Cid Gomes e Camilo Santana
Cid Gomes e Camilo Santana - Foto: Reprodução/ Facebook
Deixar o governo em abril do ano que vem ou ficar até o fim do mandato e entregá-lo ao seu sucessor? Eis a questão a ser resolvida pelo governador Camilo Santana (PT) num prazo máximo de dez meses.

Se for candidato, é evidente que o petista não enfrentará dificuldades para chegar ao Senado. É o que prenuncia pesquisa recente divulgada pelo instituto Paraná Pesquisas. Nela, Camilo já abre uma diferença de mais de 30 pontos para o senador Tasso Jereissati – que ainda avalia se tentará a reeleição ou se disputará o Planalto.
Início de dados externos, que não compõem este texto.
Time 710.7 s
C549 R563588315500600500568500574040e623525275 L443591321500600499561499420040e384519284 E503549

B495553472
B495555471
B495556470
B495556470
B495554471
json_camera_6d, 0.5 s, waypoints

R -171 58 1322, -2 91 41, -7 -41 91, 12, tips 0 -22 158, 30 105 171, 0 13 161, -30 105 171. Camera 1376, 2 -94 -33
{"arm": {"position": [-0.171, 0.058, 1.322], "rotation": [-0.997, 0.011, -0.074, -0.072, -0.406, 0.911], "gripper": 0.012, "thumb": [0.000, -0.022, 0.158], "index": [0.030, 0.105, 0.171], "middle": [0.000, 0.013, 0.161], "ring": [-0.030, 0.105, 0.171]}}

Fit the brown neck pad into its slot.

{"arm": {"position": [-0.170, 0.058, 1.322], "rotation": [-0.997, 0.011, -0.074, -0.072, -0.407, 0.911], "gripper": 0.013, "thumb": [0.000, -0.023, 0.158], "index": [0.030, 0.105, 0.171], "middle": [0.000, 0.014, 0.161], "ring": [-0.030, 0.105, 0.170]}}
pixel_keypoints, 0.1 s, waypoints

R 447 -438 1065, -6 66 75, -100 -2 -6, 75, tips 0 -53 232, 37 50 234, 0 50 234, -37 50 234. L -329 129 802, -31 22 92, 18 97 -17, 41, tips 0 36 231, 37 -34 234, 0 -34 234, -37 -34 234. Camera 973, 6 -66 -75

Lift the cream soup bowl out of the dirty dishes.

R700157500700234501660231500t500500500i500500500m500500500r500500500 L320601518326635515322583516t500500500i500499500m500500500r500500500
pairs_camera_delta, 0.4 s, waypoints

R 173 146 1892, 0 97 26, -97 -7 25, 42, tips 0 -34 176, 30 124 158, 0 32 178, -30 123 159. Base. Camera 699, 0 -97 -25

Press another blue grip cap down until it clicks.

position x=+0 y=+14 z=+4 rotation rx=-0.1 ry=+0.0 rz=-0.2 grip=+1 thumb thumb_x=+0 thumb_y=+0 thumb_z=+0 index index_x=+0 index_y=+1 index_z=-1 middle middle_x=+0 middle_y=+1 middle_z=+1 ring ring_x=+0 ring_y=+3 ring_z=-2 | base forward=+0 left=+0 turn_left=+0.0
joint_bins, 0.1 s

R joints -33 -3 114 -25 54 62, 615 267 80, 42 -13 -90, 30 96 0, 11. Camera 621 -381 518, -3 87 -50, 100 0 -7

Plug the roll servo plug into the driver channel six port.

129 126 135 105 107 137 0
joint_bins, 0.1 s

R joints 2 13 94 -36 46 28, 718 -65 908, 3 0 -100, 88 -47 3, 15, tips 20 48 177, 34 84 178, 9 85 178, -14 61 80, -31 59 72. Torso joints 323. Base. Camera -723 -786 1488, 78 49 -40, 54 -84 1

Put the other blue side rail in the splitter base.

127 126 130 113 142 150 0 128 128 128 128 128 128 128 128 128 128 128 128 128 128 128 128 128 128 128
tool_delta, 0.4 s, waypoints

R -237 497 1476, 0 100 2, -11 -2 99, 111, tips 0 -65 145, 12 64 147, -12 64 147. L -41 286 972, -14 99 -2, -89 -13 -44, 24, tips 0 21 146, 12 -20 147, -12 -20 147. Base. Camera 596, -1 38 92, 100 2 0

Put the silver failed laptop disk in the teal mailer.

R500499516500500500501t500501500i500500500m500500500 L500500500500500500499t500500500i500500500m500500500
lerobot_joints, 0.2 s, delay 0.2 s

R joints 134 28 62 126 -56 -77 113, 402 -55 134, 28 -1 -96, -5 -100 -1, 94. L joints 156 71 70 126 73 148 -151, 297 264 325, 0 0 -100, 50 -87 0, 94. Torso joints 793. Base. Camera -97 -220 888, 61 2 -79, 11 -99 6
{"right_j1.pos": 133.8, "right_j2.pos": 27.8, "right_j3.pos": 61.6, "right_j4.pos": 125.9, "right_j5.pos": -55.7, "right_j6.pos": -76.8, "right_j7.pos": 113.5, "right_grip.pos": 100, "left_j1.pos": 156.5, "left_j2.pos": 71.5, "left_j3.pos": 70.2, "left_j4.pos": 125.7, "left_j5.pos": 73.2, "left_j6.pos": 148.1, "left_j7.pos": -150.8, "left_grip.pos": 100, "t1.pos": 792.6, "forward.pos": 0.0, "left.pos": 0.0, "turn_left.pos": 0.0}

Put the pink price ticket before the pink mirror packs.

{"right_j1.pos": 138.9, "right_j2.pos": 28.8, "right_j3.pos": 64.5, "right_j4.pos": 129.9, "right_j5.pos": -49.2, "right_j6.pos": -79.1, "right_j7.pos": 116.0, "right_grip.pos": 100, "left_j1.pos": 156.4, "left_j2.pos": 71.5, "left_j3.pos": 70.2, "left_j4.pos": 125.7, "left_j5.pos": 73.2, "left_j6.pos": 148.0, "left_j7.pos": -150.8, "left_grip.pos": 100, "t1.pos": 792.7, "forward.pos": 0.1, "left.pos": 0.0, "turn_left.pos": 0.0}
Caso decida permanecer no Abolição até dezembro de 2022, Camilo não ficará de fora da cena política. Para isso, ele deve apostar as fichas nos seus dois aliados que disputarão a Presidência da República. Com Lula ou Ciro no Planalto, Camilo automaticamente garante uma vaga na Esplanada dos Ministérios.

É o mesmo caminho traçado pelo ex-governador Cid Gomes (PDT), em 2014, quando deu a Mauro Benevides Filho a missão de concorrer ao Senado. Com 46% de aprovação, Cid pavimentou a chegada de Camilo ao Abolição. No ano seguinte, assumiu o Ministério da Educação a convite da então presidente reeleita Dilma Rousseff (PT).

Para reeditar o mesmo script, Camilo depende de inúmeras variáveis, a maioria delas condicionadas a acordos sobre o processo eleitoral que se aproxima. No checklist: abrir mão de concorrer ao Senado, devolver – talvez a Cid – o Governo recebido em 2015, e arregaçar as mangas para eleger Lula ou Ciro.